We’re all familiar with the concept of hot air rising, but did you know your ceiling fan was equipped with a switch to reverse the direction it rotates? Stop heating space you don’t used by setting your fan to spin in a clockwise direction. When the switch is flipped, the spinning blades create an updraft to push all that unused hot air downward. Saving money on heating costs can be as easy as the flip of a switch, especially in homes with higher ceilings.

  1. Install a door sweep.

Stop chilly drafts from creeping in under exterior doors by installing a door sweep. At around $5-$30, door sweeps are flexible pieces of plastic that attach to the bottom edge of any door to plug any air leaks between door and the frame.

  1. Caulk around windows and doors.

Speaking of unwelcome air finding its way in, any gap larger than the width of the nickel is cause for concern and should be filled in with caulk. Inspect siding, window and door frames, as well as window/door joints for problem areas, and be sure to use silicone caulk for exterior leaks, as it doesn’t shrink and warp in harsh elements.

  1. Close the damper.

Nothing warms up a winter night quite like a fire crackling in the fireplace, but one the flame is extinguished, hot and cold air can flow freely through the chimney opening. Get in the habit of closing the flue after every fire to keep cold air out and hot air in.

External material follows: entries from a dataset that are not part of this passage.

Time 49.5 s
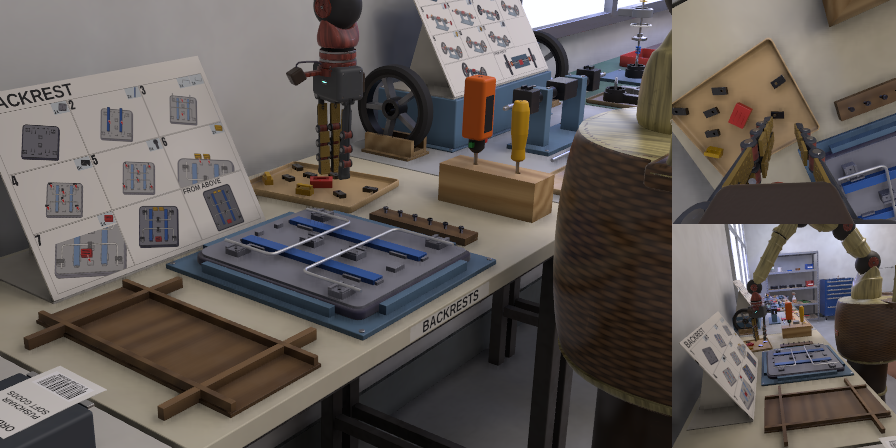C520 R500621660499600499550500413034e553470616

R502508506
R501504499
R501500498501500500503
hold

  1. Set the thermostat and leave it.

Constantly adjusting the thermostat can wreak havoc on a heating bill. Consider setting one daytime temperature and one night time temperature in your home, and otherwise leaving the thermostat alone. A cozy pair of socks can go a long way if you’re feeling chilly, and your wallet won’t take a hit for constantly changing temps.

  1. Service your furnace.

Depending on the age of your unit, you should be treating your furnace to a professional service every one to two years. Between visits, up your furnace’s efficiency by replacing filters every one to three months. Filters only range from $1-$25 each, so if you can no longer see through the old one when held to the light, it’s time to replace!

  1. Clean the gutters.

Prepare for heavy precipitation by clearing gutters of leaves and other debris. Without clear gutters, water can get backed up against the house and cause significant damage to roofing, wood and siding. Considering getting your hands dirty to cut costs, or hire a professional service for $70-$200, depending on the size of your home.

  1. Lower the hot water temperature.

Lowering your water heater’s temperature just 20 degrees from the typical 140 degrees to 120 —  can lead to energy savings, while still leaving plenty of hot water to go around. Wrapping a blanket or another form of DIY isolation around the heater tank can also help with efficiently heating your water supply.